President Trump has broken with decades of precedent by inserting himself directly into the regulatory decisions of agencies Congress designed to operate independently of the White House, the Wall Street Journal reported. According to interviews with dozens of executives, lobbyists and administration officials, Trump has personally weighed in on merger reviews, broadcast-license approvals and drug-approval timetables — often after companies and advocates bypassed career staff to appeal directly to him. The prime-age employment-population ratio stood at 80.7% as of the article’s date, and the Dow Jones Industrial Average closed at 51,307.79, according to Federal Reserve data.
In one episode detailed by the Journal, Federal Trade Commission Chairman Andrew Ferguson sat in the Oval Office last August to discuss Omnicom Group’s $13 billion acquisition of Interpublic Group. Trump dialed Newsmax CEO Chris Ruddy on speakerphone and told him to “make your best case” against the deal, according to people familiar with the call. Ruddy asked Ferguson to block the deal or require the merging companies to pay $250 million to a fund compensating Newsmax and other parties. Trump laughed at the request, calling it “bullshit,” and Ferguson allowed the deal to close. Ruddy, through a spokesman, disputed that characterization, including that he asked for $250 million.
FCC Chairman Brendan Carr adopted a more populist posture after the 2024 election, occasionally wearing cowboy boots to work, colleagues said. He got the job after approaching Trump at the members-only patio at Mar-a-Lago during the transition and pitching himself for the role, according to people familiar with the meeting. Carr visits the club three to five times each winter, according to a person close to him. “You could read 50 years of FCC case law or you could listen to President Trump and you’re basically in the same position,” Carr told the Journal.
Carr regularly briefs Trump and top White House aides about his decisions before making them, administration officials said. The agency greenlighted a Nexstar Media Group deal that allows the combined entity to reach about 80% of U.S. television households — well above the 39% cap set by FCC rules. The approval came after Nexstar temporarily stopped carrying ABC’s “Jimmy Kimmel Live!” on some stations over a joke about the murder of Charlie Kirk; Trump favored the stations’ decision, people familiar with the matter said. Eight states and DirecTV sued to block the deal, and a federal judge halted the merger in April.

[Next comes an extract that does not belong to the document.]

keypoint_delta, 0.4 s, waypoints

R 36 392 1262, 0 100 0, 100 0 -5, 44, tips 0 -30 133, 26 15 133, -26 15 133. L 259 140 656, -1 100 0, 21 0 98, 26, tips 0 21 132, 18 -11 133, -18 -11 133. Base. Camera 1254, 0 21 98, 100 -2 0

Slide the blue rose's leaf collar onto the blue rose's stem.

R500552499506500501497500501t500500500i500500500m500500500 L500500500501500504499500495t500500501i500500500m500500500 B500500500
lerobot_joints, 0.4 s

Carr also launched a review of Disney’s ABC broadcast licenses in April, a day after Trump demanded on social media that Kimmel be fired for a joke about first lady Melania Trump. Carr said the review concerned Disney’s diversity, equity and inclusion initiatives. Some administration officials were surprised by the move, as the White House had been negotiating with Disney to air its “Patriot Games” youth sports competition on ESPN. Disney accused the FCC of attempting to chill political speech.
At the FTC, Ferguson regularly briefs the West Wing on potential decisions, according to administration officials. When Meta CEO Mark Zuckerberg mounted an all-out push to get the company’s antitrust case dropped, pressing Trump, White House chief of staff Susie Wiles and others, Ferguson requested a meeting with the president. Armed with a pitch deck, Ferguson persuaded Trump not to intervene and to let the case go to trial. “Can you make a deal?” Trump asked. Former FTC commissioners said it was extraordinary for a chairman to have to convince a sitting president of the merits of an antitrust trial. (Meta defeated the case in court in November.)

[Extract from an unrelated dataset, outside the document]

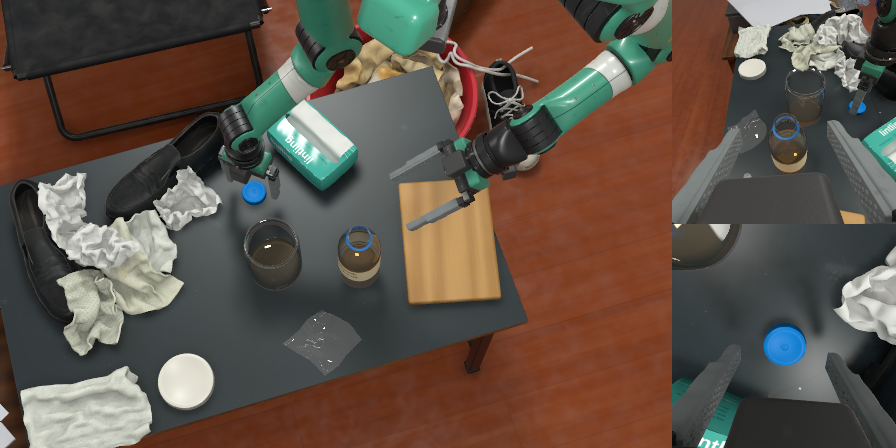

Ferguson has 10 meetings at the White House in the first three months of this year — the same number the Biden-era chair Lina Khan had in her last full year, according to a review of both officials’ calendars. A spokesman for the FTC said most of Ferguson’s meetings were for the White House antifraud task force. In February, Ferguson sent Apple CEO Tim Cook a letter suggesting that Apple News may violate federal law by promoting liberal content and suppressing conservative outlets.

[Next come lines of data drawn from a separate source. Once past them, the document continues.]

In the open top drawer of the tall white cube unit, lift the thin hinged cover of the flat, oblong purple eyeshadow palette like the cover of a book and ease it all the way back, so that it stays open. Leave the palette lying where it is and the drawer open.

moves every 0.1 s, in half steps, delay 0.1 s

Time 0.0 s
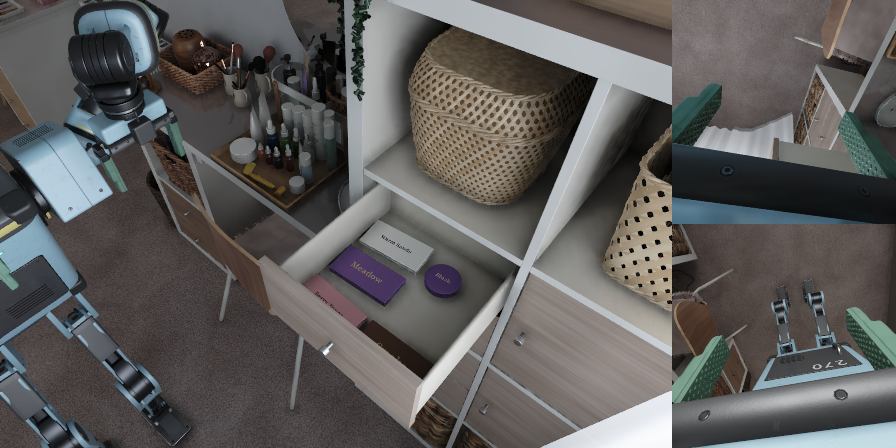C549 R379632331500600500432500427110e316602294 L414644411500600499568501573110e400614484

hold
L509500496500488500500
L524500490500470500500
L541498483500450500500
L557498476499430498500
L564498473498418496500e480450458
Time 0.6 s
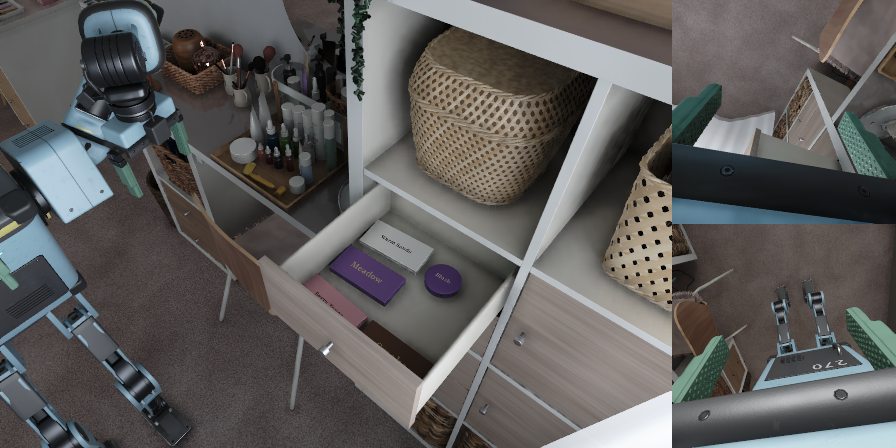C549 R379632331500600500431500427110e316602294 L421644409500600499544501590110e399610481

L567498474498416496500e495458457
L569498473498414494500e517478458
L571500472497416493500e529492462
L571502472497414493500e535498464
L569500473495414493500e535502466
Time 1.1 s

A number of drug companies hired lobbyists to appeal directly to White House officials for FDA approvals, the Journal reported. Trump ousted FDA Commissioner Marty Makary in large part due to his unwillingness to follow White House orders. The dismissal came days after Trump met with tobacco executives who urged faster approvals for vaping flavors. Before that meeting, a Reynolds American subsidiary made a $5 million contribution to a pro-Trump super PAC. United Airlines CEO Scott Kirby pitched Trump on a long-shot proposal to buy American Airlines; Trump told CNBC “I don’t like having them merge,” and United abandoned the effort less than a week later.
Adav Noti, executive director of the Campaign Legal Center, told the Journal that the way Trump has turned federal agencies into an arm of the presidency is a departure from previous administrations. “The expertise within these agencies is being used for political ends and to target political opponents,” he said. White House spokesman Kush Desai said Trump had the right to be informed about and express opinions on federal policymaking, adding that “President Trump, not unelected bureaucrats, was given a democratic mandate to run the federal government.”